DOI: 10.3969/j.issn.1001-5256.2021.01.014
  • Received Date: 2020-07-27
  • Accepted Date: 2020-09-07
  • Published Date: 2021-01-20
  •   Objective  To investigate the risk factors for failure in emergency endoscopic injection sclerotherapy (EIS) combined with sequential histoacryl injection (HI) for esophagogastric variceal bleeding (EGVB) with portal vein embolus (PVE).  Methods  A total of 109 EGVB patients with PVE who underwent emergency gastroscopy in Beijing Shijitan Hospital, Capital Medical University, and The Fifth Medical Center of Chinese PLA General Hospital from January 2018 to December 2019 were enrolled, and according to the outcome of hemostatic treatment under emergency gastroscopy, the patients were divided into hemostatic failure group with 28 patients and hemostatic success group with 81 patients. The two groups were compared in terms of general information, varices and bleeding manifestations under gastroscopy, blood biochemical parameters, Child-Pugh class, and Model for End-Stage Liver Disease (MELD) score, and the risk factors for hemostatic failure were analyzed. The t-test or the Mann-Whitney U test was used for comparison of continuous data between groups, and the chi-square test was used for comparison of categorical data between groups; a logistic regression analysis was used for multivariate analysis.  Results  Compared with the hemostatic success group, the hemostatic failure group had significantly higher peripheral white blood cell count (WBC), total bilirubin (TBil), Child-Pugh class, and MELD score (Z=3.794, Z=4.751, χ2=40.104, Z=6.412, all P < 0.001) and significantly lower prothrombin time activity (PTA), albumin (Alb), and cholinesterase (CHE) (t=9.653, Z=3.093, Z=4.092, P < 0.001, P=0.002, and P < 0.001).
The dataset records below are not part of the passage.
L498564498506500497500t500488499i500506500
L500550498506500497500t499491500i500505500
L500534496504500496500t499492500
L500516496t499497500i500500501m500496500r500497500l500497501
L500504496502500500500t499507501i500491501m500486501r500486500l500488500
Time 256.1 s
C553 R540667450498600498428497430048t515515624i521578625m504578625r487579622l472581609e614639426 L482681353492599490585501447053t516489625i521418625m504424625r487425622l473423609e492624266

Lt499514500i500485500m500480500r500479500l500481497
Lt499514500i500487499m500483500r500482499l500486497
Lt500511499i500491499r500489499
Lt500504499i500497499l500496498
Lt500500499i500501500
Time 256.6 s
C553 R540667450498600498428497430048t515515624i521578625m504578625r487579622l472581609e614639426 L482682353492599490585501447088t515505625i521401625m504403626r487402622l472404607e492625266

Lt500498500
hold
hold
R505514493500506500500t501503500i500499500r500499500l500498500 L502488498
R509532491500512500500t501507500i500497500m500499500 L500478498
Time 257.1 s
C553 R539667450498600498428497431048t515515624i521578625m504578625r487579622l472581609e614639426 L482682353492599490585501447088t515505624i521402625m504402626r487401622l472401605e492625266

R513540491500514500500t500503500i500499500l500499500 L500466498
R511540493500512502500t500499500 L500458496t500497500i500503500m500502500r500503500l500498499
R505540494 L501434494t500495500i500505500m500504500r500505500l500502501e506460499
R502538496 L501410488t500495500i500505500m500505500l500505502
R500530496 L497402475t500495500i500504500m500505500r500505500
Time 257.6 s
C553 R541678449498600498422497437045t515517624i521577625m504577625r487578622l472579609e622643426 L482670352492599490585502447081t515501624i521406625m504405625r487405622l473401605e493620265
WBC (odds ratio [OR]=28.543, 95% confidence interval [CI]: 1.285-634.113, P < 0.05), PTA(OR=0.194, 95%CI: 0.045-0.835, P < 0.05), TBil (OR=2.197, 95%CI: 1.004-4.810, P < 0.05), Alb (OR=0.448, 95%CI: 0.209-0.961, P < 0.05), and Child-Pugh class (OR=5.164, 95%CI: 1.307-20.406, P < 0.05) were independent risk factors for hemostatic failure.  Conclusion  WBC, PTA, TBil, Alb, and Child-Pugh class are independent risk factors for failure in emergency EIS combined with sequential HI in the treatment of EGVB with PVE, and adequate preoperative evaluation and correction may help to improve the success rate of hemostasis.